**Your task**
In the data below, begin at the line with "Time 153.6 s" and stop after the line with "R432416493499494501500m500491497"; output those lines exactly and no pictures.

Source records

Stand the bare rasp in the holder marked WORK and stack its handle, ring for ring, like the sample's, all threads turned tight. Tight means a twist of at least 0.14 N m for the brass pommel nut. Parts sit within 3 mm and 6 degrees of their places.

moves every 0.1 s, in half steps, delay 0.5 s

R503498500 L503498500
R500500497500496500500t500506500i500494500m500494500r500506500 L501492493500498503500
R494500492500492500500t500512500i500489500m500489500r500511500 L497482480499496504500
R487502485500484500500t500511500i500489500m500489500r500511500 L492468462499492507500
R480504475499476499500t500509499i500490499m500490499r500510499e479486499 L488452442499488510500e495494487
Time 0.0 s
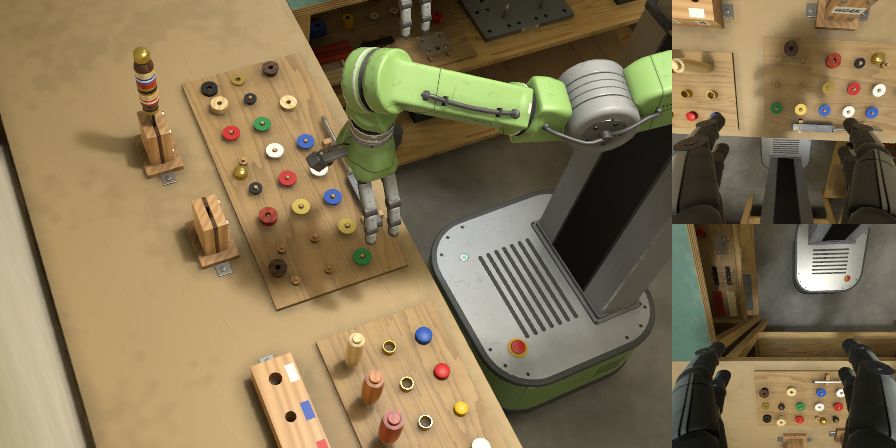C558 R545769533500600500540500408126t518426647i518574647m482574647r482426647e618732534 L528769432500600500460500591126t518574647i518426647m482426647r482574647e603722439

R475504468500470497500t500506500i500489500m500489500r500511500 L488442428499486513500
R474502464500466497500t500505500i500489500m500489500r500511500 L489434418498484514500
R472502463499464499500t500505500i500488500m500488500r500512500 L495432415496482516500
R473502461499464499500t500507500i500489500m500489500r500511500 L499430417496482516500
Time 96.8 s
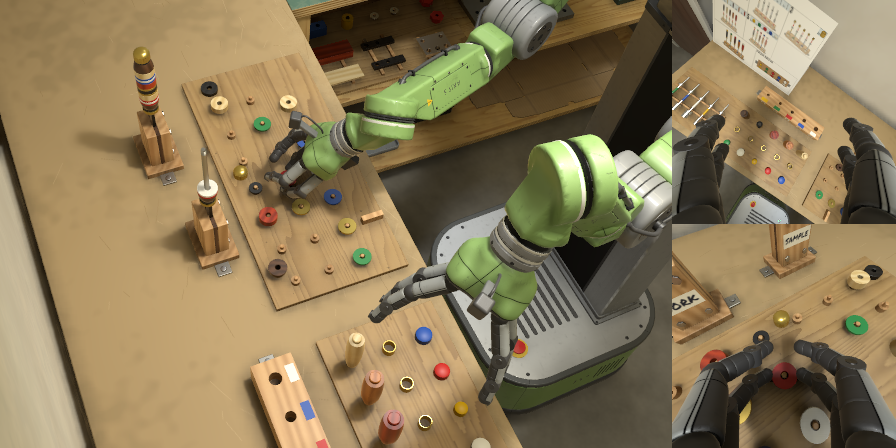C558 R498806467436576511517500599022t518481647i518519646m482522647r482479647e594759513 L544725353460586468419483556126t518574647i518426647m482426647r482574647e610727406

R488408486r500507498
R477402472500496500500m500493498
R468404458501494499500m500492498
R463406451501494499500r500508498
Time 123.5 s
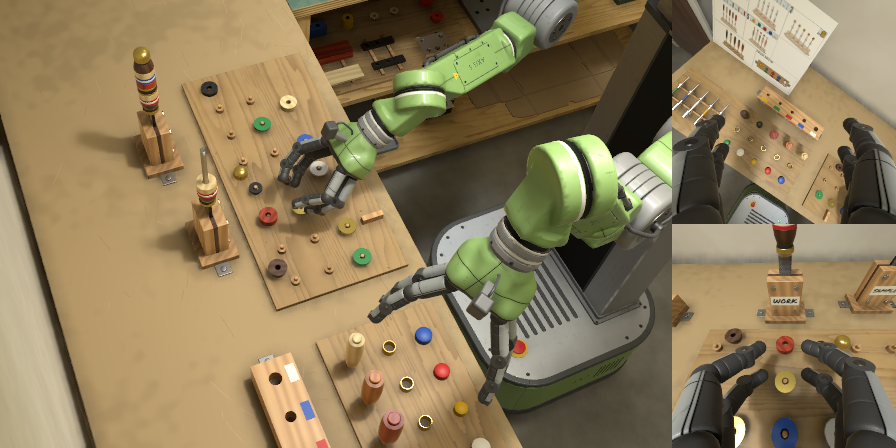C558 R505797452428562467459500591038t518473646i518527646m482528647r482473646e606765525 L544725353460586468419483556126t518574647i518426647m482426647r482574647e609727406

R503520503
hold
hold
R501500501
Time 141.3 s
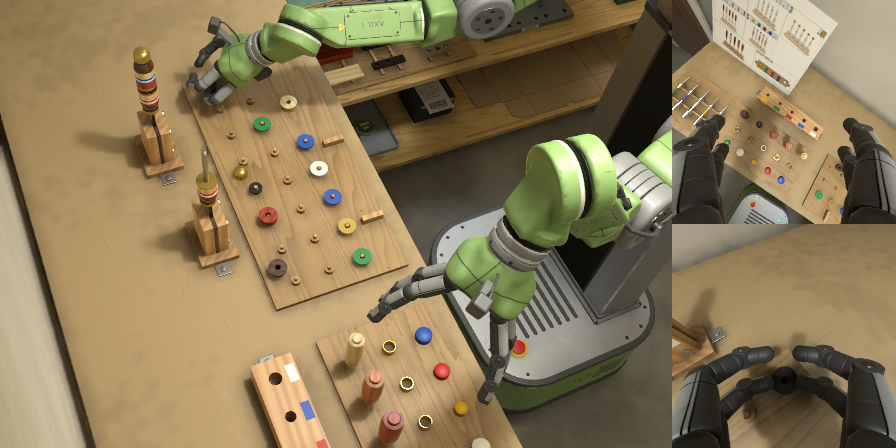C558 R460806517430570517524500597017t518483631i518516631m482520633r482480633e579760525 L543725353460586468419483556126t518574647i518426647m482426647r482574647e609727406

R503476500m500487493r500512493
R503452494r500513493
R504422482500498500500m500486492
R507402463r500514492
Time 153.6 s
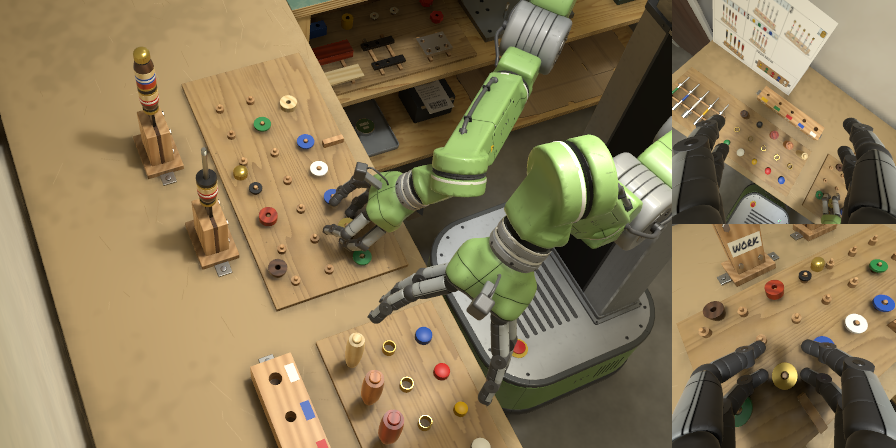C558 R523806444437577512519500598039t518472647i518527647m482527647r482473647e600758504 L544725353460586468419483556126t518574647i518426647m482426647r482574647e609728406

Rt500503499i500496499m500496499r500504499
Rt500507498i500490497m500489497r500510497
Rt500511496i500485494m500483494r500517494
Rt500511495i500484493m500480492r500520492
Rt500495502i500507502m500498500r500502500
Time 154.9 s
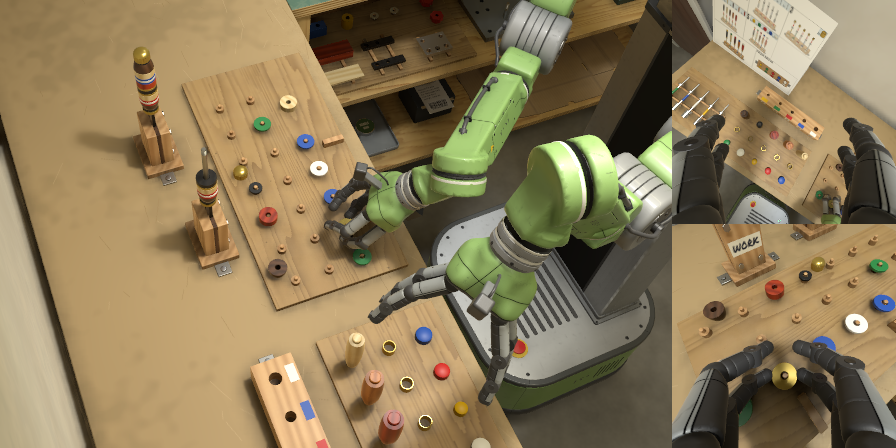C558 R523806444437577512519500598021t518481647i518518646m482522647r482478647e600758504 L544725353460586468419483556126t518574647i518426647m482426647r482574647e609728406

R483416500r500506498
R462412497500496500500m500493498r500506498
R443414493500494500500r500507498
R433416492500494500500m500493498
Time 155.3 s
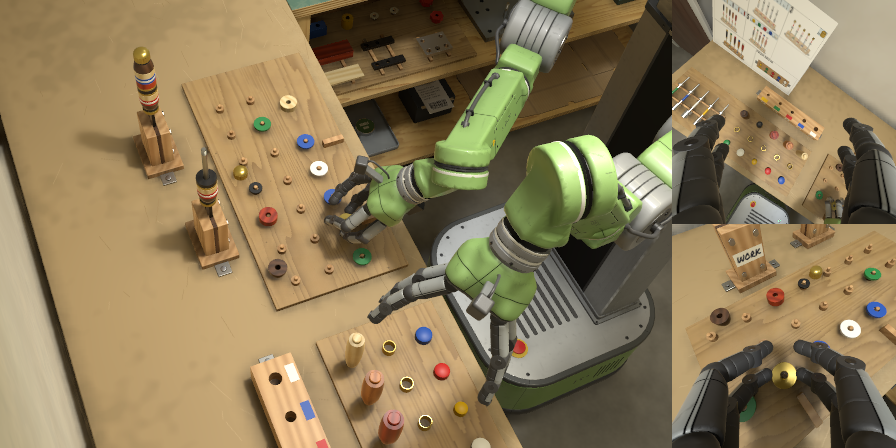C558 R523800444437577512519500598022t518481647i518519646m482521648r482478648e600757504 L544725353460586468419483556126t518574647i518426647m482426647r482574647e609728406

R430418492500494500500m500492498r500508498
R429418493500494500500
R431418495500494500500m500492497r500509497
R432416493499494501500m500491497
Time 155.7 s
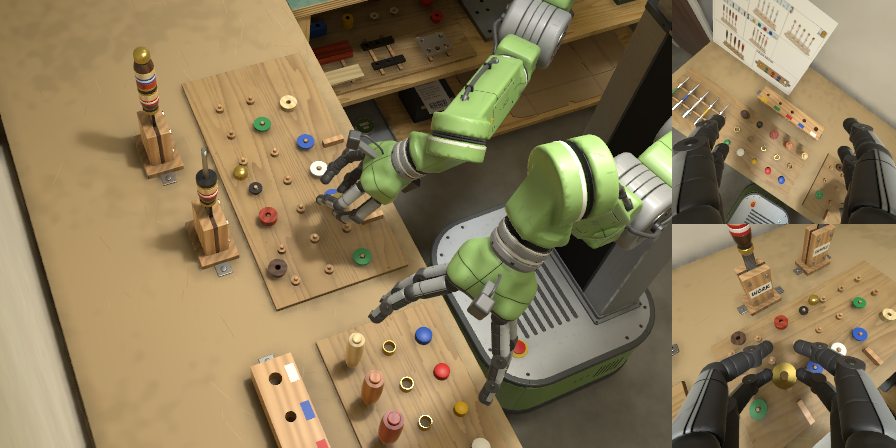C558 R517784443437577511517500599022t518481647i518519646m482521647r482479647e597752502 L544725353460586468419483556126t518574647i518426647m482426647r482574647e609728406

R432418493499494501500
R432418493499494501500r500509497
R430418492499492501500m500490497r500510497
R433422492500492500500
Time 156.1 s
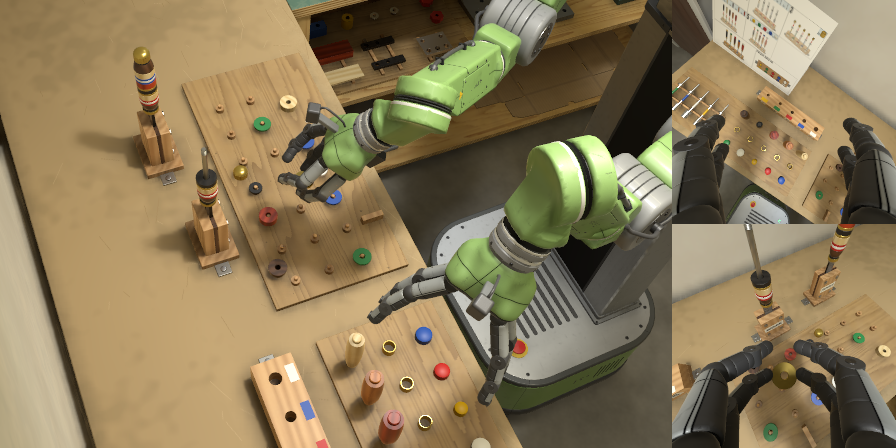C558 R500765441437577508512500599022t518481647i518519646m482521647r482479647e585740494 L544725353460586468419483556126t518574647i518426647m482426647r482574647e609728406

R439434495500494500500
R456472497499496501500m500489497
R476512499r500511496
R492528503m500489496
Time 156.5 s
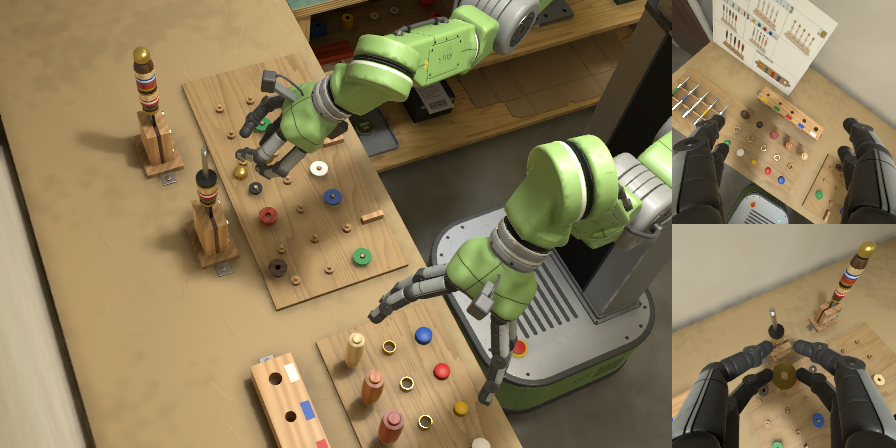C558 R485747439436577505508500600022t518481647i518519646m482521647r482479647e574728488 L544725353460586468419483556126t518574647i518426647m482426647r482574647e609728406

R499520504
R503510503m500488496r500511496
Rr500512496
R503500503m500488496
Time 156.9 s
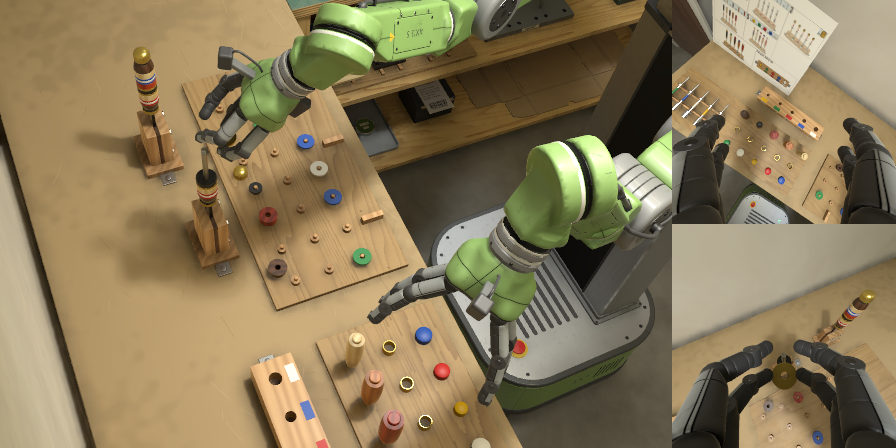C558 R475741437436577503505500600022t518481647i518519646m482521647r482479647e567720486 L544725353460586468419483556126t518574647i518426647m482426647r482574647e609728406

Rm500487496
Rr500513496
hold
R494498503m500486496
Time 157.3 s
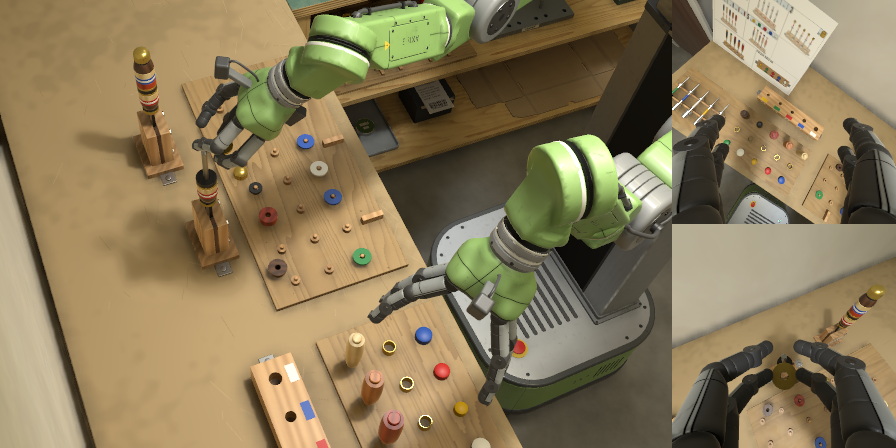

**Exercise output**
Time 153.6 s
C558 R523806444437577512519500598039t518472647i518527647m482527647r482473647e600758504 L544725353460586468419483556126t518574647i518426647m482426647r482574647e609728406

Rt500503499i500496499m500496499r500504499
Rt500507498i500490497m500489497r500510497
Rt500511496i500485494m500483494r500517494
Rt500511495i500484493m500480492r500520492
Rt500495502i500507502m500498500r500502500
Time 154.9 s
C558 R523806444437577512519500598021t518481647i518518646m482522647r482478647e600758504 L544725353460586468419483556126t518574647i518426647m482426647r482574647e609728406

R483416500r500506498
R462412497500496500500m500493498r500506498
R443414493500494500500r500507498
R433416492500494500500m500493498
Time 155.3 s
C558 R523800444437577512519500598022t518481647i518519646m482521648r482478648e600757504 L544725353460586468419483556126t518574647i518426647m482426647r482574647e609728406

R430418492500494500500m500492498r500508498
R429418493500494500500
R431418495500494500500m500492497r500509497
R432416493499494501500m500491497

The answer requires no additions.